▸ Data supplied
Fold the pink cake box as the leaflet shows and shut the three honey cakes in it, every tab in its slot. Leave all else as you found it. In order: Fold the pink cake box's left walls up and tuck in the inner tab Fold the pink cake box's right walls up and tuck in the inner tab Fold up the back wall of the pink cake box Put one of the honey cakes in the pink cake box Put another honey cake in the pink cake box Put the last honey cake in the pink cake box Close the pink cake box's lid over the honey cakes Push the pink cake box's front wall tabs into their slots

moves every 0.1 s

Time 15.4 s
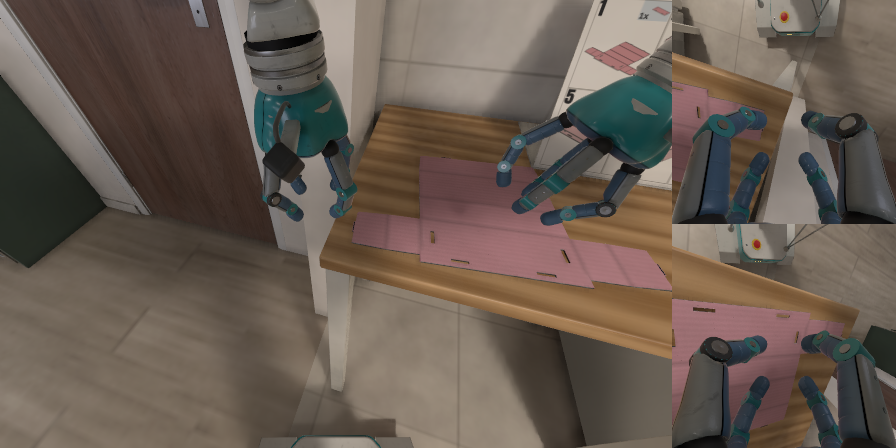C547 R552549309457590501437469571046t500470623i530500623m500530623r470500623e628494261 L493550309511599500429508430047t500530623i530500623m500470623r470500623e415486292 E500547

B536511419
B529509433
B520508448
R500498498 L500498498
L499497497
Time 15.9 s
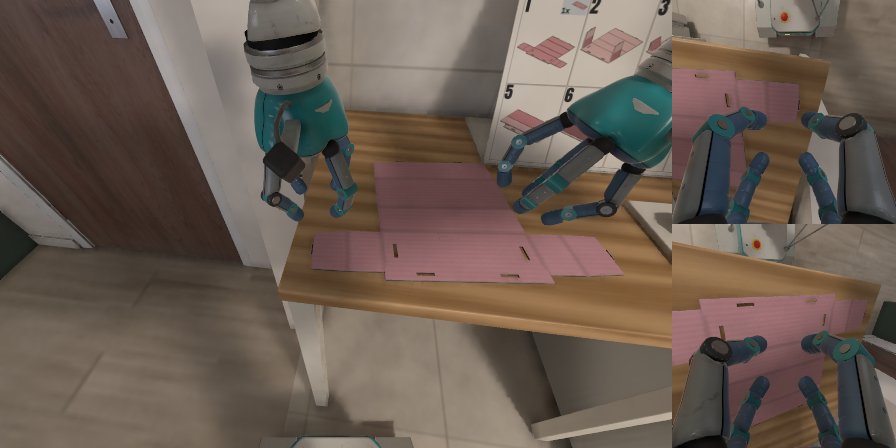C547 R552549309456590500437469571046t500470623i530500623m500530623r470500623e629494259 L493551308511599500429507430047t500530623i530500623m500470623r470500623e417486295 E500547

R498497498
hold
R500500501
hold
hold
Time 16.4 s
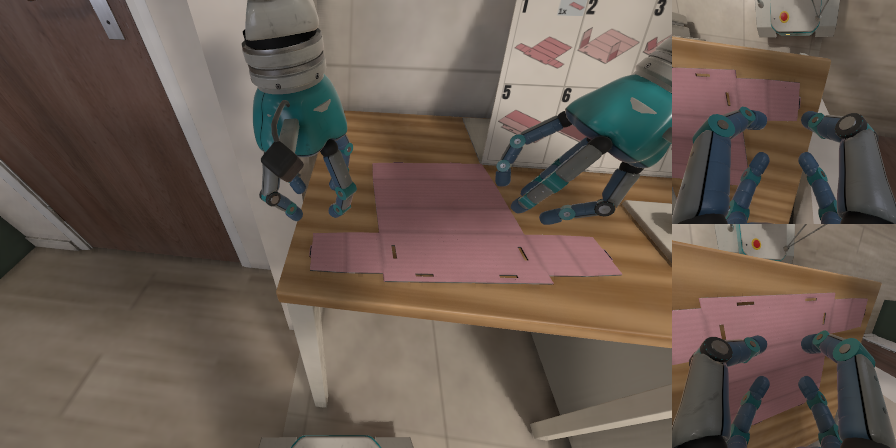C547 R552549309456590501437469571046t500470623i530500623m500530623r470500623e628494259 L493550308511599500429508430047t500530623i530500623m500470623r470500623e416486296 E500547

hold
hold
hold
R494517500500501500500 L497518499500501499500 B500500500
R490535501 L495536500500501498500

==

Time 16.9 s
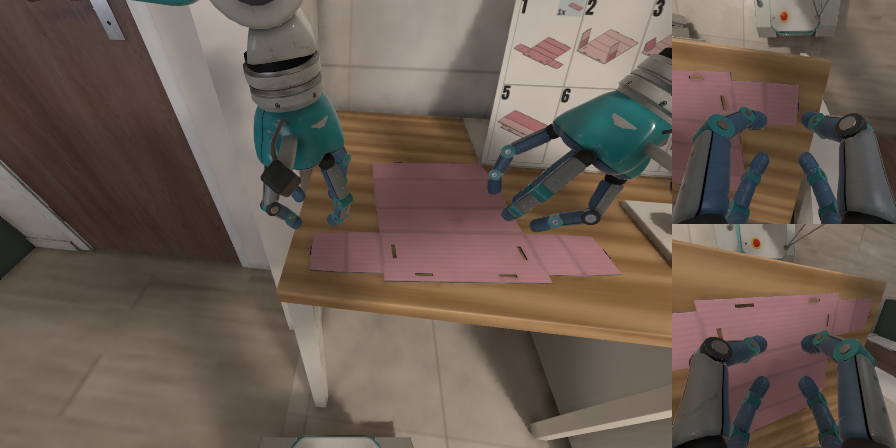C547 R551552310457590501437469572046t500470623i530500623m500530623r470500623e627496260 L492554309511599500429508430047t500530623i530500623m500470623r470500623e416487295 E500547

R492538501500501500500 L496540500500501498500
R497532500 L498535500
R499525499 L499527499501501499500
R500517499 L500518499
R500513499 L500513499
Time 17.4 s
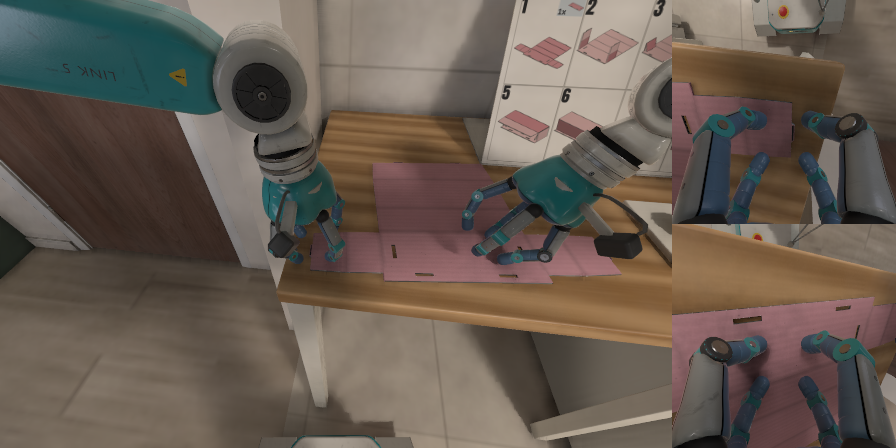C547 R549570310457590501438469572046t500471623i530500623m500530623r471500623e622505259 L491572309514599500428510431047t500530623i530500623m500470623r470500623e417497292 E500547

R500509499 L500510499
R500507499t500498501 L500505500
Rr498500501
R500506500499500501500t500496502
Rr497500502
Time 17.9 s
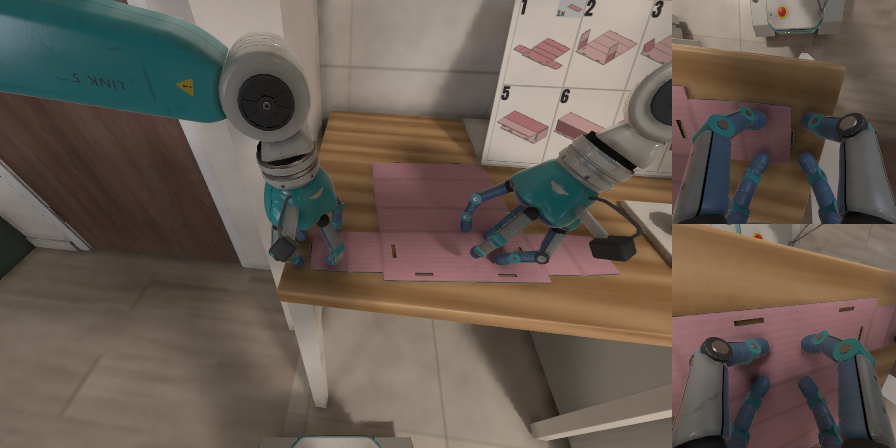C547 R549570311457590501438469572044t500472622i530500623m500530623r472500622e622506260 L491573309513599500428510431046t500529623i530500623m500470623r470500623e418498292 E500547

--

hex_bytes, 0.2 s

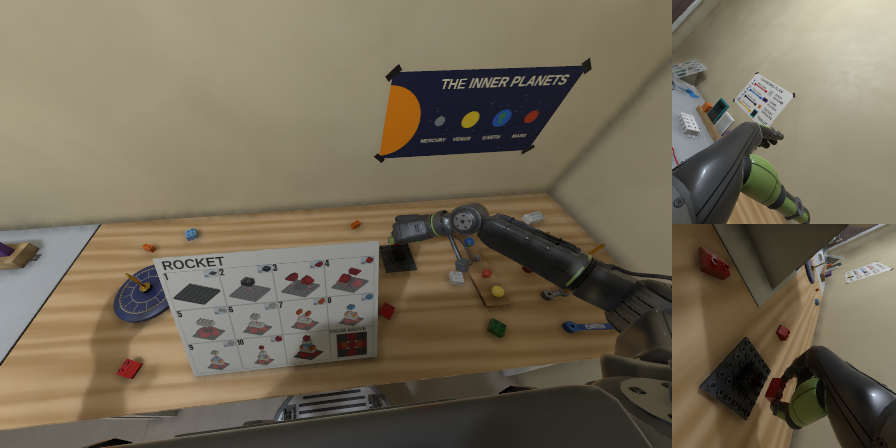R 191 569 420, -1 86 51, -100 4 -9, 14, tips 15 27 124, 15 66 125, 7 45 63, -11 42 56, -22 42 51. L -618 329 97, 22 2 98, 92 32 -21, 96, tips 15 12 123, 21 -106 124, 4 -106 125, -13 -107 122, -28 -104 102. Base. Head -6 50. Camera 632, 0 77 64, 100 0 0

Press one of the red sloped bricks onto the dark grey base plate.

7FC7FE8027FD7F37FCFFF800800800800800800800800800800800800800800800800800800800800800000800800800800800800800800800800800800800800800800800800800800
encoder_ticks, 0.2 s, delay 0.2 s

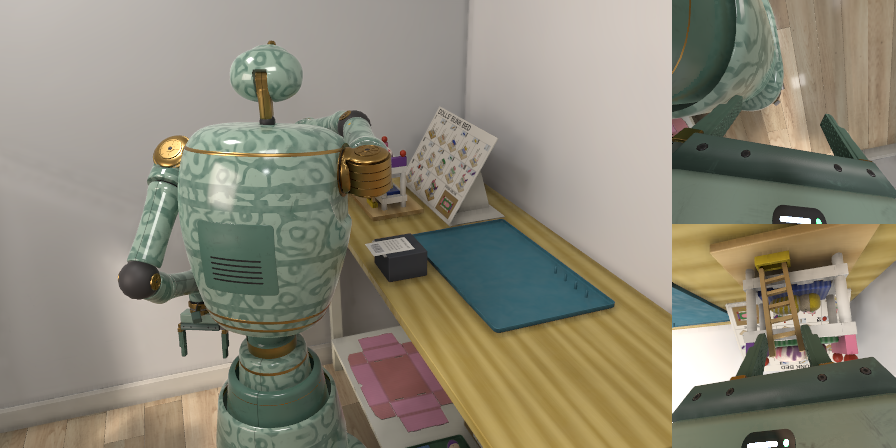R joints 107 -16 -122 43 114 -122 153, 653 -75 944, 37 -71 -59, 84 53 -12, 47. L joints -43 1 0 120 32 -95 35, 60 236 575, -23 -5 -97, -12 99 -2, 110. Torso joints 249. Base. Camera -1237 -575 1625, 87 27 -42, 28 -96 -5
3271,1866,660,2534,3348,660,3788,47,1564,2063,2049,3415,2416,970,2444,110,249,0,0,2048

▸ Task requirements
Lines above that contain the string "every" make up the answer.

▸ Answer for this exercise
Fold the pink cake box as the leaflet shows and shut the three honey cakes in it, every tab in its slot. Leave all else as you found it. In order: Fold the pink cake box's left walls up and tuck in the inner tab Fold the pink cake box's right walls up and tuck in the inner tab Fold up the back wall of the pink cake box Put one of the honey cakes in the pink cake box Put another honey cake in the pink cake box Put the last honey cake in the pink cake box Close the pink cake box's lid over the honey cakes Push the pink cake box's front wall tabs into their slots
moves every 0.1 s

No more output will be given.